Between January 2003 and July 2008, 102 patients underwent LSG as a sole bariatric operation. A retrospective review of a prospectively collected database was performed. Demographics, complications, and percentage of excess weight loss (%EWL) were determined. Quality of life was measured using Medical Outcomes Survey Short Form 36 (SF-36) and Bariatric Analysis and Reporting Outcome System (BAROS) questionnaires, which were sent to all patients. The food tolerance score (FTS) was determined and compared with that of nonobese subjects.

RESULTS

A total of 83 patients (81.4%) were eligible for follow-up evaluation. Their mean initial body mass index (BMI) was 39.3 kg/m(2). No major complications occurred. At a median follow-up point of 49 months (range, 17-80 months), the mean %EWL was 72.3% ± 29.3%. For the 23 patients who reached the 6-year follow-up point, the mean %EWL was 55.9% ± 25.55%. The mean BAROS score was 6.5 ± 2.1, and a "good" to "excellent" score was observed for 75 patients (90.4%).
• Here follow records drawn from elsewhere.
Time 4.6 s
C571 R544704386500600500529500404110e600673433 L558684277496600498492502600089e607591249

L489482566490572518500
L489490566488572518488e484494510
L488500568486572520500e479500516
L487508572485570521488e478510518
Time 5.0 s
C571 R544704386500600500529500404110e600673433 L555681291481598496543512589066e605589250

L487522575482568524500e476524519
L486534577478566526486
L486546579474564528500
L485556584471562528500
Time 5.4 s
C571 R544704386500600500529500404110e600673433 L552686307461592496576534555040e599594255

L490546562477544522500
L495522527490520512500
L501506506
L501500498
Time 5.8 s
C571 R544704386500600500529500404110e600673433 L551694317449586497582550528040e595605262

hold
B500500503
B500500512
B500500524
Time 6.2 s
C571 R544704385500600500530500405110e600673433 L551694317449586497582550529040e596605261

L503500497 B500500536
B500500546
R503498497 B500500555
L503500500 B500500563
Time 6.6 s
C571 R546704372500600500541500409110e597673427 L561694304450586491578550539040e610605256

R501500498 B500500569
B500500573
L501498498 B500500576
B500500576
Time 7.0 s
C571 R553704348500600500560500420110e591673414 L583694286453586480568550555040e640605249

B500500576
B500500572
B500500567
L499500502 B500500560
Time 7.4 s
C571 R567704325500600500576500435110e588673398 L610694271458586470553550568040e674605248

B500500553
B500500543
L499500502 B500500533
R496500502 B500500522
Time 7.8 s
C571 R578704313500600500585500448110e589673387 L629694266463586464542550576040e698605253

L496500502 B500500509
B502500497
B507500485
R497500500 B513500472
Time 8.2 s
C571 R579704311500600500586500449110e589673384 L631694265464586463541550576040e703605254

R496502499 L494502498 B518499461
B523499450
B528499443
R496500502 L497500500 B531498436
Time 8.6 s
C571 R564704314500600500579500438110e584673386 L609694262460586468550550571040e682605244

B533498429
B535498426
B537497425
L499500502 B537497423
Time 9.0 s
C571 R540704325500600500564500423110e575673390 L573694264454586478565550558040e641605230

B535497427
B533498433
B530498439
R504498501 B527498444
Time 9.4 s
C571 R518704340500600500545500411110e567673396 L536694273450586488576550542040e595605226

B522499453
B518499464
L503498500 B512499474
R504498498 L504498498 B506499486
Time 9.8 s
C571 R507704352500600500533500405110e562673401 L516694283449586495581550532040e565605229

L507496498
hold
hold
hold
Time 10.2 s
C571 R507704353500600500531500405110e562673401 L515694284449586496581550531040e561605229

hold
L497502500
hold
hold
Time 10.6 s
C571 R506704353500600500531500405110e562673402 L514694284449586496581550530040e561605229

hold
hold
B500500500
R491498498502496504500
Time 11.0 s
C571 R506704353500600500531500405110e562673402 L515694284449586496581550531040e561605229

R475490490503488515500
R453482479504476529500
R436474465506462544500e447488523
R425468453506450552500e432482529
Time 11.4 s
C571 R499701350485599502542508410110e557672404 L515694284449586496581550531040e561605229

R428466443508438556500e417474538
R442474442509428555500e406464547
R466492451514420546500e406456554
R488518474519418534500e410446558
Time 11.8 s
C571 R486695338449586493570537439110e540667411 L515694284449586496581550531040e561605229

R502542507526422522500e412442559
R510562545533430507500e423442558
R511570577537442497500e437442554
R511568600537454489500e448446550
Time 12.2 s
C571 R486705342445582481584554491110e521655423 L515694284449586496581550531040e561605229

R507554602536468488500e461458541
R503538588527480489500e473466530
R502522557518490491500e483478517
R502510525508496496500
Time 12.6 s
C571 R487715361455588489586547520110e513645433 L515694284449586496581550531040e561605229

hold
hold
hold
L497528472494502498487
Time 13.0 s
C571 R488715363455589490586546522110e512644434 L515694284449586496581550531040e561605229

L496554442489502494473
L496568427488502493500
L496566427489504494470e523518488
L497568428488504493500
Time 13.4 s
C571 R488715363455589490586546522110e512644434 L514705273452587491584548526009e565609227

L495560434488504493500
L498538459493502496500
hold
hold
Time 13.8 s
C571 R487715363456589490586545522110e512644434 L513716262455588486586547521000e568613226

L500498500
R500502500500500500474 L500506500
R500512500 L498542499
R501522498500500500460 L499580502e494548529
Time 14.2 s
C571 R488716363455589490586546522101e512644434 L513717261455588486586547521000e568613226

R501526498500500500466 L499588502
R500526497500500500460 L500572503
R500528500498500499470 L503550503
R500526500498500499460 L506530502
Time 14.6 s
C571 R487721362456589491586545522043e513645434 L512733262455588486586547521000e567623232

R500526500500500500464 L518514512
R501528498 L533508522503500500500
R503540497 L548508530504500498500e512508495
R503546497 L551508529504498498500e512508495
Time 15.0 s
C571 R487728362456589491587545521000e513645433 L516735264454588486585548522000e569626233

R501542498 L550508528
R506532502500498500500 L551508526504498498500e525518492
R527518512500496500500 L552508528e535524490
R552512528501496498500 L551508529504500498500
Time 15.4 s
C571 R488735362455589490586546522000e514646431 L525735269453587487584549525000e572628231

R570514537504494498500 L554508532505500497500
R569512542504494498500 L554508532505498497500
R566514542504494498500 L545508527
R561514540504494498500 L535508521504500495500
In the comparison of patients with a %EWL greater than 50% and those with a %EWL of 50% or less, the SF-36 scores were statistically different only for "physical functioning" and "general health perception." The mean FTS was 23.8, and 95.2% of the patients described their food tolerance as acceptable to excellent.

CONCLUSION

Laparoscopic sleeve gastrectomy is a safe and effective bariatric procedure, although a tendency for weight regain is noted after 5 years of follow-up evaluation. Resolution of comorbidity is comparable with that reported in the literature. The LSG procedure results in good to excellent health-related QoL. Food tolerance is lower for patients after LSG than for nonobese patients who had no surgery, but 95.2% described food tolerance as acceptable to excellent.

摘要

背景

本回顾性研究评估了腹腔镜袖状胃切除术(LSG)后的长期减重效果、合并症的缓解情况、生活质量(QoL)和食物耐受性。

方法

2003 年 1 月至 2008 年 7 月期间,102 例患者接受了 LSG 作为单一减重手术。对前瞻性收集的数据库进行了回顾性分析。确定了人口统计学数据、并发症和超重减轻百分比(%EWL)。使用医疗结局调查 36 项简短量表(SF-36)和减重分析和报告结局系统(BAROS)问卷来衡量生活质量,将问卷发送给所有患者。确定了食物耐受性评分(FTS)并与非肥胖受试者进行了比较。

结果

共有 83 例患者(81.4%)符合随访评估条件。他们的平均初始体重指数(BMI)为 39.3kg/m²。无重大并发症发生。在中位数为 49 个月(范围 17-80 个月)的随访点,平均%EWL 为 72.3%±29.3%。对于达到 6 年随访点的 23 例患者,平均%EWL 为 55.9%±25.55%。平均 BAROS 评分为 6.5±2.1,75 例患者(90.4%)的评分“好”至“优秀”。在%EWL 大于 50%和等于或小于 50%的患者之间的比较中,SF-36 评分仅在“身体功能”和“总体健康感知”方面存在统计学差异。平均 FTS 为 23.8,95.2%的患者表示他们的食物耐受性可接受至优秀。

结论

腹腔镜袖状胃切除术是一种安全有效的减重手术,尽管在 5 年的随访评估后存在体重反弹的趋势。合并症的缓解与文献报道的情况相当。LSG 手术可带来良好至优秀的健康相关 QoL。LSG 术后患者的食物耐受性低于未经手术的非肥胖患者,但 95.2%的患者表示食物耐受性可接受至优秀。